The present study unravelled the consequence of hormonal and other culture conditions towards the first time production of NAD along with the predominantly occurring AD in the established adventitious roots and calli of A. paniculata. The maximum production of AD and NAD was found in the adventitious roots cultivated in P medium after 8 weeks of cultivation.
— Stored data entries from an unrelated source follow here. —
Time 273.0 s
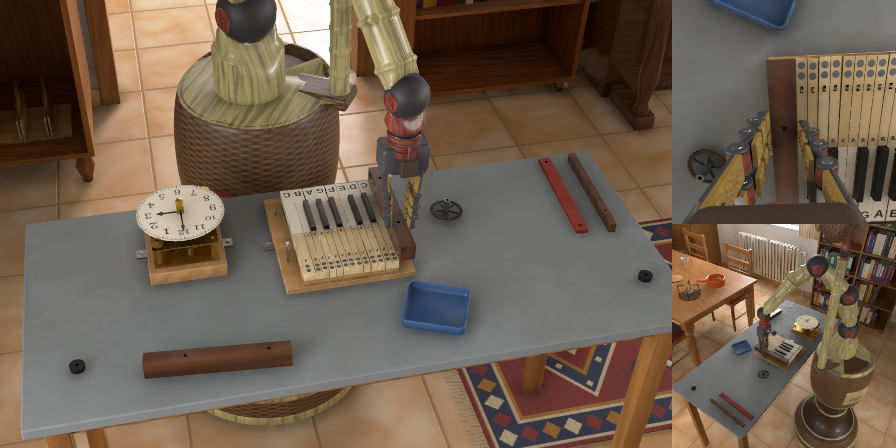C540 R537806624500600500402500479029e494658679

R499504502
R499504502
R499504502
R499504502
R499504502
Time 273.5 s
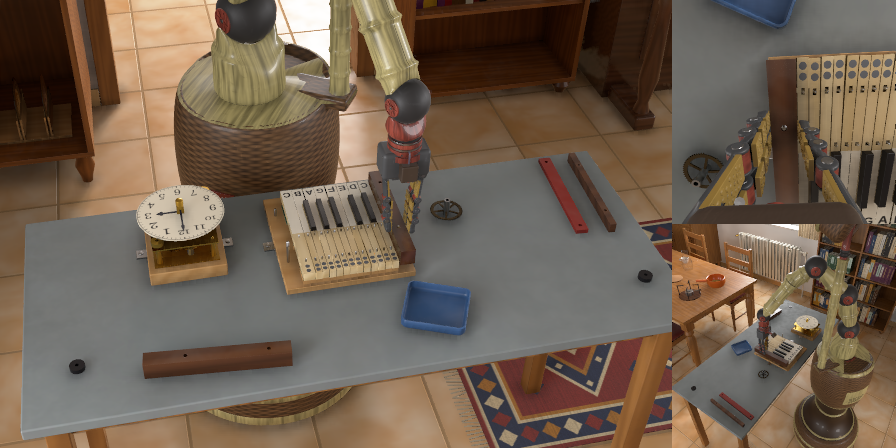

Amongst all the selected nine pathway genes, the qRT-PCR analysis displayed the upregulation of GGPS1, HMGR1, HMGR2 and IPP genes in the adventitious roots cultivated in the P medium as compared to the control plant. The correlations between the gene expression of the selected pathway genes and accumulation of the AD/NAD in the in vitro cultures displayed that the higher expression of not only one gene might have regulated the andrographolide biosynthesis; instead, a series of genes regulate the entire diterpene biosynthetic pathway. The present study for the first time revealed the significant role of MVA (cytosolic) pathway in the adventitious roots and calli towards the biosynthesis of the targeted diterpenoids as compared to the other MEP (plastidial) pathway. Additionally, the present findings also offer a promising opportunity towards the advancement of an alternative juncture to produce NAD and AD in the in vitro cultures of A. paniculata. Furthermore, to meet the escalating demand of this pharmaceutically important phytomolecules, enhancement in the productivity of the presently targeted metabolites can be accomplished through elicitation and bioreactor upscaling, for which the study is under progress.